Через год Ахматова вернулась в Париж одна, без Гумилева. Многие полагают, что Анна и Амедео тогда пережили бурный роман, но Ахматова всегда отрицала эти слухи. Однако долгие годы Ахматова не упоминала публично о своем знакомстве с Модильяни и встречах с ним. Она словно хранила в себе воспоминания об этом событии своей жизни, не желая ни с кем делиться им.
Сама Ахматова утверждала: «Стихи я ему, Моди, не писала. Стихотворение «Мне с тобою пьяным весело» не относится к Модильяни». Так ли?
«Мне с тобою пьяным весело —
Смысла нет в твоих рассказах.
Осень ранняя развесила
Флаги желтые на вязах.
Оба мы в страну обманную
Забрели и горько каемся,
Но зачем улыбкой странною
И застывшей улыбаемся?
Мы хотели муки жалящей
Вместо счастья безмятежного…
Не покину я товарища
И беспутного и нежного….»
Но читая эти строки, датированные 1911 годом, все же, кажется, что относятся они именно к Модильяни и навеяны пребыванием в Париже и встречами с художником.
Из Парижа Анна вернулась почти через три месяца… Виноватая, но с вызовом… Гумилев встретил ее с радостью, но в его отношении к жене чувствовалась обида и оскорбленное самолюбие. И хоть супруги пытались подавить свои истинные чувства, но ведь они оба были поэты, и их стихи говорили то, что они пытались скрыть от себя и от других. Поэтическая дуэль продолжалась…

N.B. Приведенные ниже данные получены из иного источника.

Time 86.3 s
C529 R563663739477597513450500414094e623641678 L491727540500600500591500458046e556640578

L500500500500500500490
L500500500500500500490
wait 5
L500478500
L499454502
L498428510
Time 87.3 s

Она, как на исповеди, признавалась:
«Я и плакала и каялась,
Хоть бы с неба грянул гром!
Сердце темное измаялось
В нежилом дому твоем.
Боль я знаю нестерпимую,
Стыд обратного пути…
Страшно, страшно к нелюбимому,
Страшно к тихому войти.
А склонюсь к нему нарядная,
Ожерельями звеня,
Только спросит: «Ненаглядная!
Где молилась за меня?»
Стихи 1911 года. Все сказано. Никаких комментариев не надо.

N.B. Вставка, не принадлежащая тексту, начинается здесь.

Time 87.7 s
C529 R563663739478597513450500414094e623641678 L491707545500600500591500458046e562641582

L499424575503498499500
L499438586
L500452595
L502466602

Он принял ее исповедь и в ответ написал свое стихотворение, которое назвал «Отравленный».
«Ты совсем, ты совсем снеговая,
Как ты странно и страшно бледна!
Почему ты дрожишь, подавая
Мне стакан золотого вина?»
Отвернулась печальной и гибкой…
Что я знаю, то знаю давно,
Но я выпью и выпью с улыбкой
Все налитое ею вино.
А потом, когда свечи потушат,
И кошмары придут на постель,
Те кошмары, что медленно душат,
Я смертельный почувствую хмель…
И приду к ней, скажу: «Дорогая,
Видел я удивительный сон,
Ах, мне снилась равнина без края
И совсем золотой небосклон.
Знай, я больше не буду жестоким,
Будь счастливой, с кем хочешь, хоть с ним,
Я уеду, далеким, далеким,
Я не буду печальным и злым.
Мне из рая, прохладного рая,
Видны белые отсветы дня…
И мне сладко — не плачь, дорогая, —
Знать, что ты отравила меня».
Обмен поэтическими ударами вышел почти равноценный. Анна прямо назвала мужа «нелюбимым», но наделила его благородством святого страдальца. Это, конечно, уязвляло гордость Гумилева, но он великодушно прощал ей все — даже своё убийство…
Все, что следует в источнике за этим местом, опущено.